HushMail integrated end-to-end encryption just like Tutanota. The Canada-based provider has also tweaked their apps to the max, adding verification via Face ID, and more. It’s also possible to have back and forth secure communication just like with Tutanota. Hushmail also has a secure esignatures feature. If you need this feature integrated within the client, you will find it only on Hushmail.
CounterMail is a true alternative to the Tutanota mail if you still need encrypted email services. They’re using RAM-only servers that don’t keep any identifiable information. The developers have combined symmetrical and asymmetrical encryption methods to keep you as safe as possible. They’re using OpenPGP encryption standard which is just as strong as AES 256 that Tutanota uses.

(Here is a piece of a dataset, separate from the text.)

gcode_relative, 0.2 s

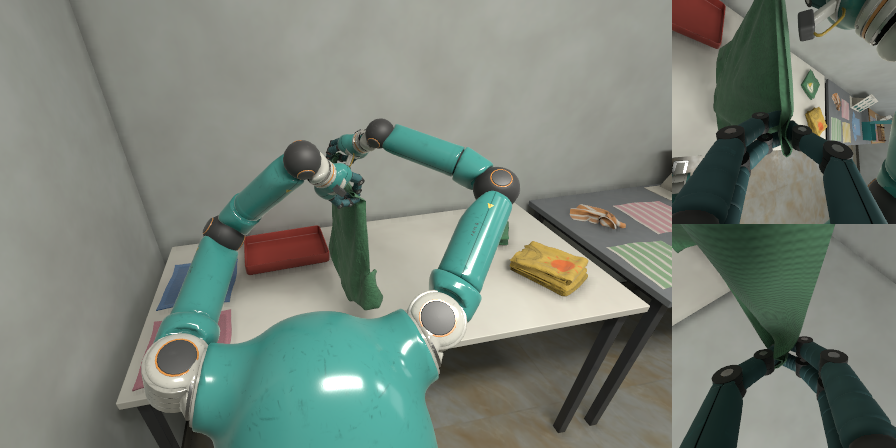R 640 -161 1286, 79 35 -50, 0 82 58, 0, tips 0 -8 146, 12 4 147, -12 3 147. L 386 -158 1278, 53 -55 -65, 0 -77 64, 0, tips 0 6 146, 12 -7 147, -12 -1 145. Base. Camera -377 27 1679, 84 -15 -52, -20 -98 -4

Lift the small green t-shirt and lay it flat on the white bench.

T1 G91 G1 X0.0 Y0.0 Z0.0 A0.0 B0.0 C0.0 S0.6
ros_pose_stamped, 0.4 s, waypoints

ZohoMail is a secure email service that you probably haven’t ever heard of. However, this has nothing to do with its quality. The company behind it has a long history with various password managers and other security products. With the free version, you get end-to-end encryption with 5 GB of storage. Plus, your Zoho Mail account is useful for their other services like password managers, cloud storage, and the like. Learn more
Tutanota: the bottom line
The biggest drawback of Tutanota is its limited customer support. Email-only inquiries and community forum options don’t sit as the only options in a premium email service resume. Having that said, Tutanota is more than spectacular when it comes to its privacy and security options. It allows using encrypted and safe emails intuitively, just like you would be using a common one. Plus, it adds additional features that are useful on a day to day basis like calendars.
They’re able to deliver a full-fledged service for free. If you opt to pay just a tiny bit of money every month, this service has almost everything Gmail offers minus the data collection. The developer clearly shows a privacy-focused attitude, which is a rare thing to find nowadays – I wholeheartedly recommend it.

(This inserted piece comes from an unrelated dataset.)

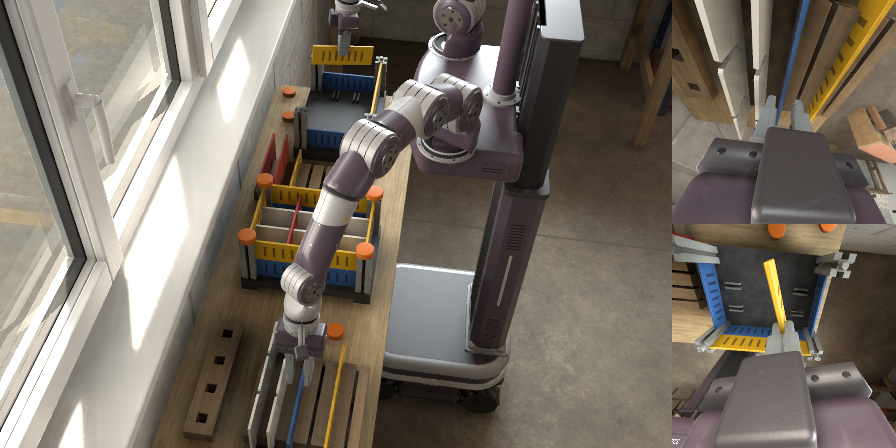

If you’re interested about other secure email providers, check out our top list here.
Can Tutanota be traced?
No. Every time you send an email, Tutanota strips the IP address from your email header, hiding your location. Also, even though Tutanota temporarily keeps the IP addresses of both open and closed sessions, they are encrypted in a way so that only you can access them. In addition, all this information is automatically deleted in one week.

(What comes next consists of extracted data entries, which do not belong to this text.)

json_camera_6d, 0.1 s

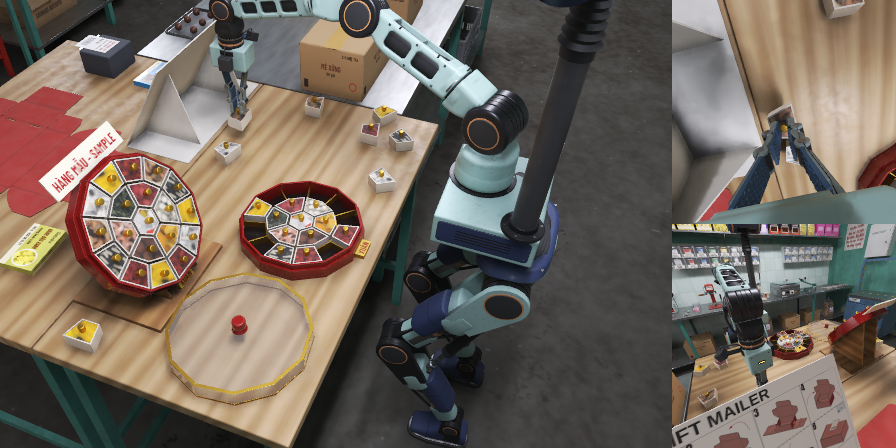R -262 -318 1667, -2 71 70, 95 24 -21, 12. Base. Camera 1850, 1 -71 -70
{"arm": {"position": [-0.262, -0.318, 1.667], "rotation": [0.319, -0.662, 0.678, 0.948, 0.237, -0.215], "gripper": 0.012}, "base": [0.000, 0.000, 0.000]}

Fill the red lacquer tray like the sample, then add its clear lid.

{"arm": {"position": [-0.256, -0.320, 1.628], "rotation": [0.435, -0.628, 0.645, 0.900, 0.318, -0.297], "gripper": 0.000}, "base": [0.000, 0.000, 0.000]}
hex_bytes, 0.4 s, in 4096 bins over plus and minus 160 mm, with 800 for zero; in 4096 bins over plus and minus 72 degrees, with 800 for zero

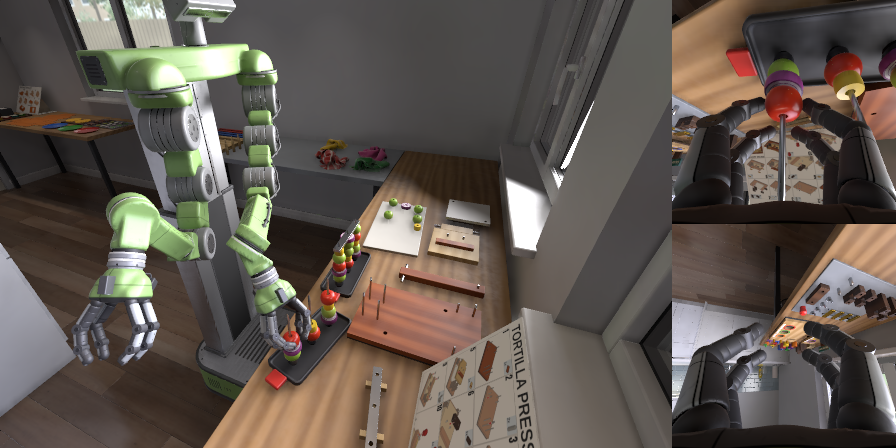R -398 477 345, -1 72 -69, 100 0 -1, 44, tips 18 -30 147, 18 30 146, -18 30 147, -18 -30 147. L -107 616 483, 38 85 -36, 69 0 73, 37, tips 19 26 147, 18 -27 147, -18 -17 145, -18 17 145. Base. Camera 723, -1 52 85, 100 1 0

Can someone read your Tutanota emails without you knowing?
Tutanota, as a service provider, encrypts all the emails that you have in your inbox. Due to encryption, it’s impossible to read them from the outside, even if you’re working at Tutanota. Besides, your password is never sent to them directly. The server authenticates you with only a hash derived from your password. You can be sure that no one at Tutanota knows what’s in your inbox.
How secure is my Tutanota account?
Tutanota uses a hybrid method of encryption using symmetrical and asymmetrical algorithms to make your data safe. If you need more details, that’s AES-128 bit military-grade cipher with 2048 bit RSA for communication between Tutanota’s users, and only AES-128 bit for the external recipients.
What to do if I forget my Tutanota password?
When you create a Tutanota account, you receive a recovery code that you should save somewhere safe. A password manager would undoubtedly help you with that. So if you forget your password, you’ll be able to recover your account using this code. Otherwise, it’s impossible to ask Tutanota support for access. If you lose your recovery code and forget your password, there’s no way to recover your account.
Can I receive notifications to another email account about incoming emails?
If you opt-in to a paid Tutanota subscription, you can set up any email in alias email sections. You then will be notified about all incoming emails to that separate box. It’s possible to get such push notifications in the browser and mobile apps.